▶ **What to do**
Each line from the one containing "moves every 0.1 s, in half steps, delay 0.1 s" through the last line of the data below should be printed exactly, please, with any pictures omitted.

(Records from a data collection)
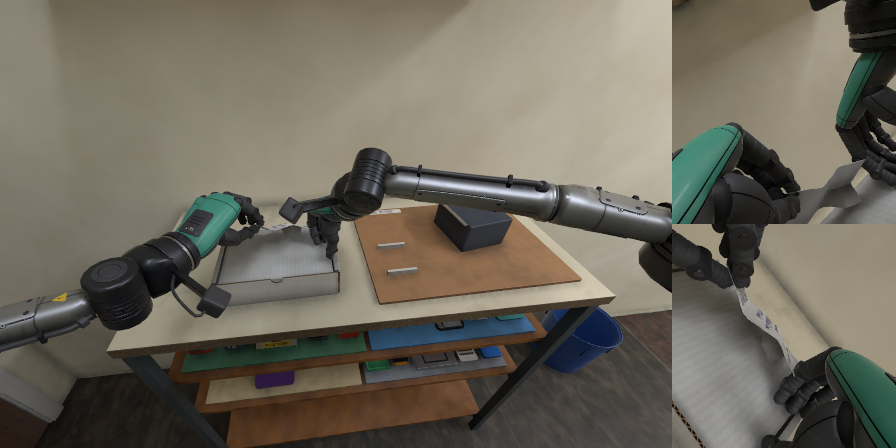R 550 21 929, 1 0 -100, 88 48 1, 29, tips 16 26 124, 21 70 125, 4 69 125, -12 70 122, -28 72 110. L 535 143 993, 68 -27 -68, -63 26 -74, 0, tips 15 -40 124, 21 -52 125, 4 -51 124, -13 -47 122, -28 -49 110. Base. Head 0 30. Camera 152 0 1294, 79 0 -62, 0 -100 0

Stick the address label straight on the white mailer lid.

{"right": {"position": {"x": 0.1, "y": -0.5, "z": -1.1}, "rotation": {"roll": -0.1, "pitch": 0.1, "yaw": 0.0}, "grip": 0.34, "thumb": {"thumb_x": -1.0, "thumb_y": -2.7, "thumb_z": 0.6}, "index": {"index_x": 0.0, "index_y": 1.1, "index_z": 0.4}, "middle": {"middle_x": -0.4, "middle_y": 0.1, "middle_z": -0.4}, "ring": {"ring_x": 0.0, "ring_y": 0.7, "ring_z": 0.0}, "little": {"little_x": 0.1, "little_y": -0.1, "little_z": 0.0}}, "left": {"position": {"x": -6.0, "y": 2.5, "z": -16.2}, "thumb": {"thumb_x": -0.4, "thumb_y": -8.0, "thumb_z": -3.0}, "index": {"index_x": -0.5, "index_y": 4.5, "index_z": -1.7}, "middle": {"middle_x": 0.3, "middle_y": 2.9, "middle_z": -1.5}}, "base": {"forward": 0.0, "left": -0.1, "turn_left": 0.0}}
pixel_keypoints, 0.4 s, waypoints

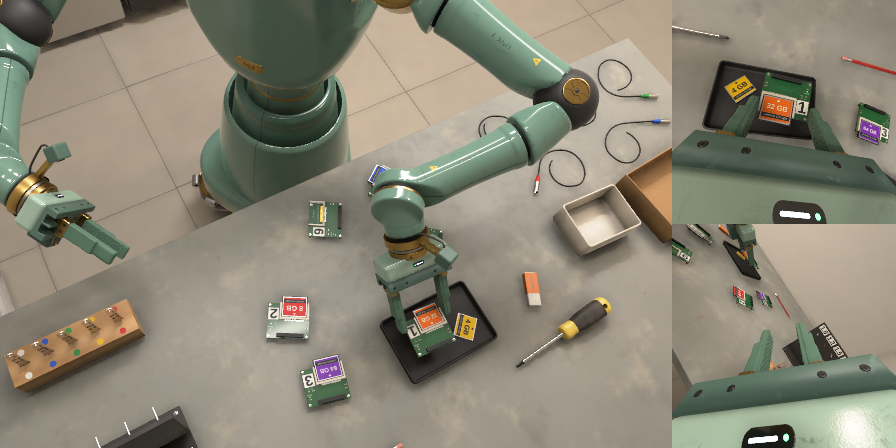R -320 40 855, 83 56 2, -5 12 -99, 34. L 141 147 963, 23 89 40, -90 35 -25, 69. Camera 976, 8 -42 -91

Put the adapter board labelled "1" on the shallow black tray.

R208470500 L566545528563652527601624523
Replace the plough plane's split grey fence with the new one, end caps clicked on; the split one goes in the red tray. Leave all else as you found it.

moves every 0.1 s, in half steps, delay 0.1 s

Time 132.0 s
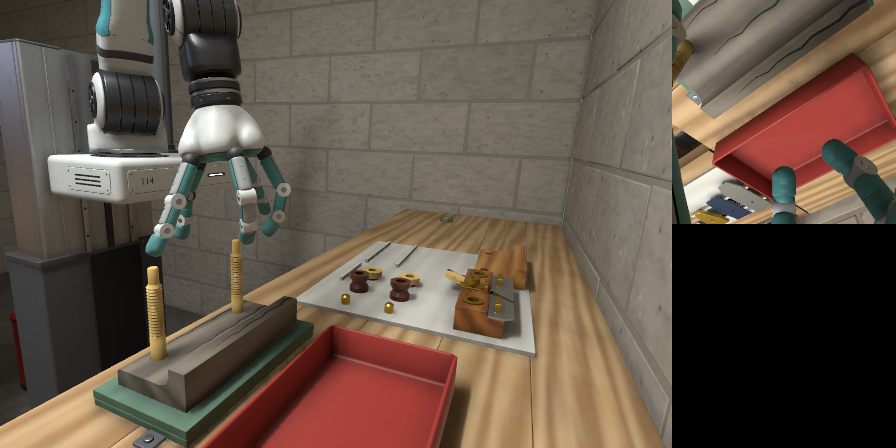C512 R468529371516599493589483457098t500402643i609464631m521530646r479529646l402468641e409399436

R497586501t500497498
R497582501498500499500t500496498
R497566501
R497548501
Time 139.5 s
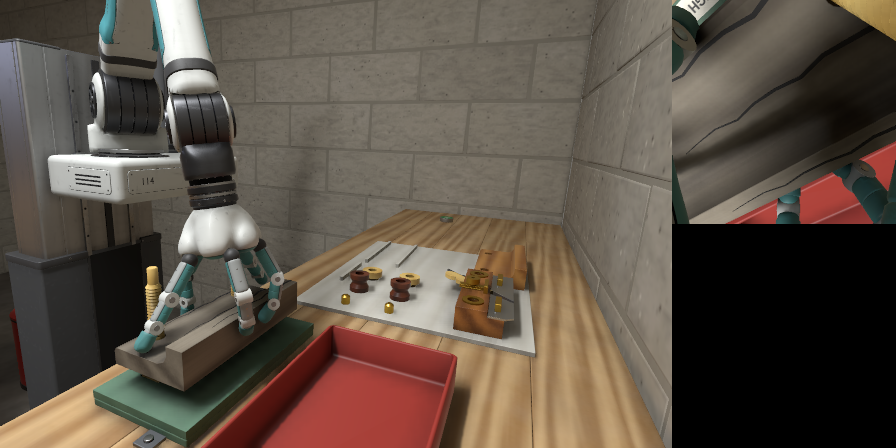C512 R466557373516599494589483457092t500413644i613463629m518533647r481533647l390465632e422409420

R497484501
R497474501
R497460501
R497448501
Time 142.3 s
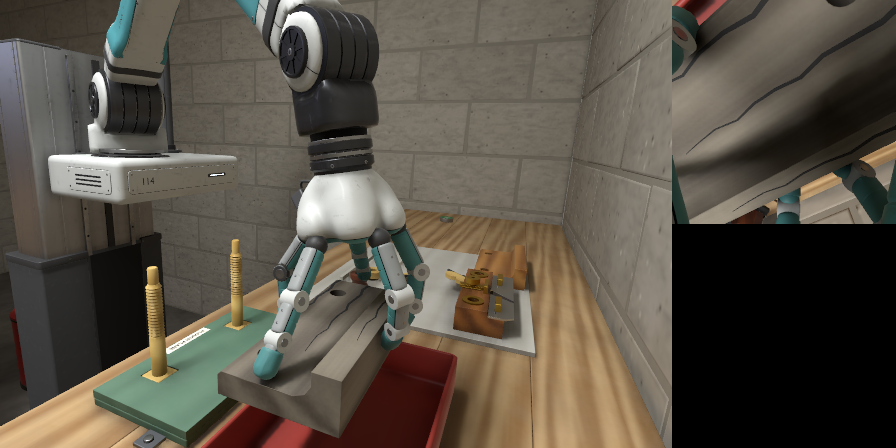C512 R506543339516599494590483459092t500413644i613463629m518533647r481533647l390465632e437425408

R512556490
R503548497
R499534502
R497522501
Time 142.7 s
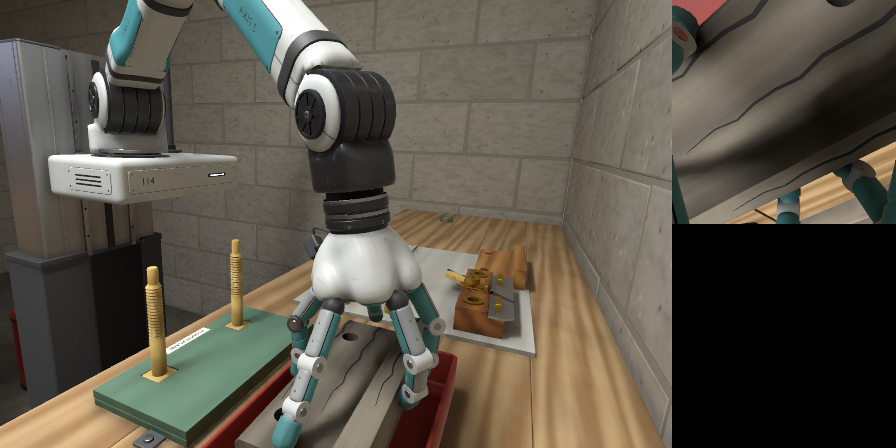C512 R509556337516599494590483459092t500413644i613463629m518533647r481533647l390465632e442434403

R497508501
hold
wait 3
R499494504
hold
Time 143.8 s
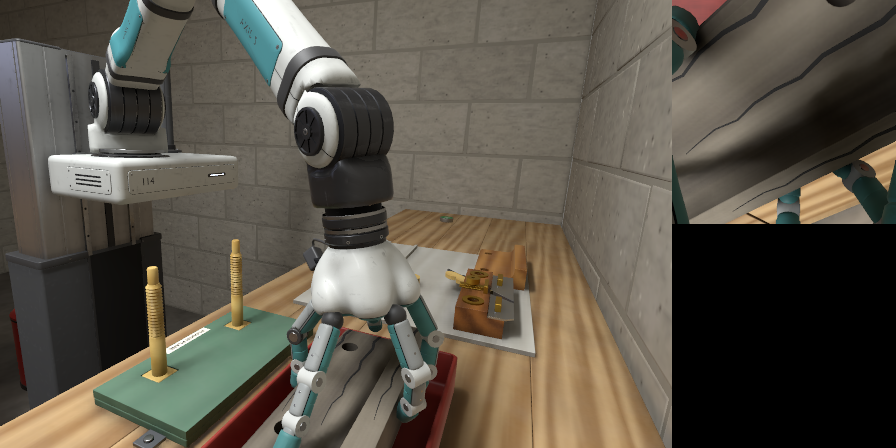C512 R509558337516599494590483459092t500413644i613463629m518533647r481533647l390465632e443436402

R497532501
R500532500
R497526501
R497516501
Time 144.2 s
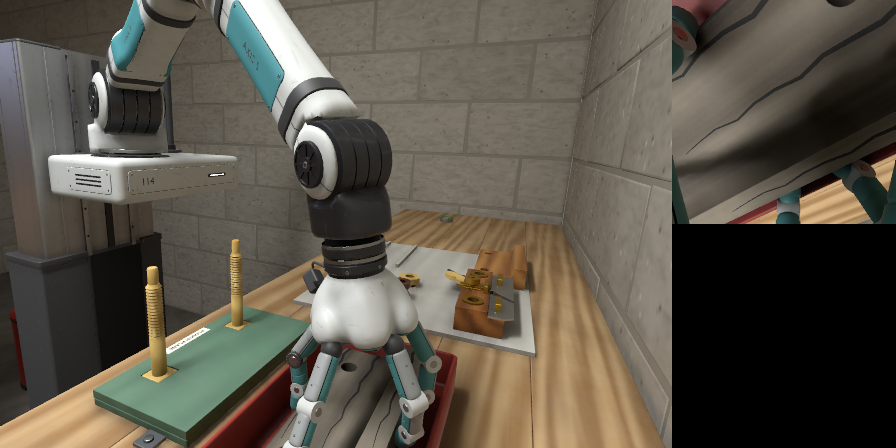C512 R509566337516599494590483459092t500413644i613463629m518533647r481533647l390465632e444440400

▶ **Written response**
moves every 0.1 s, in half steps, delay 0.1 s

Time 132.0 s
C512 R468529371516599493589483457098t500402643i609464631m521530646r479529646l402468641e409399436

R497586501t500497498
R497582501498500499500t500496498
R497566501
R497548501
Time 139.5 s
C512 R466557373516599494589483457092t500413644i613463629m518533647r481533647l390465632e422409420

R497484501
R497474501
R497460501
R497448501
Time 142.3 s
C512 R506543339516599494590483459092t500413644i613463629m518533647r481533647l390465632e437425408

R512556490
R503548497
R499534502
R497522501
Time 142.7 s
C512 R509556337516599494590483459092t500413644i613463629m518533647r481533647l390465632e442434403

R497508501
hold
wait 3
R499494504
hold
Time 143.8 s
C512 R509558337516599494590483459092t500413644i613463629m518533647r481533647l390465632e443436402

R497532501
R500532500
R497526501
R497516501
Time 144.2 s
C512 R509566337516599494590483459092t500413644i613463629m518533647r481533647l390465632e444440400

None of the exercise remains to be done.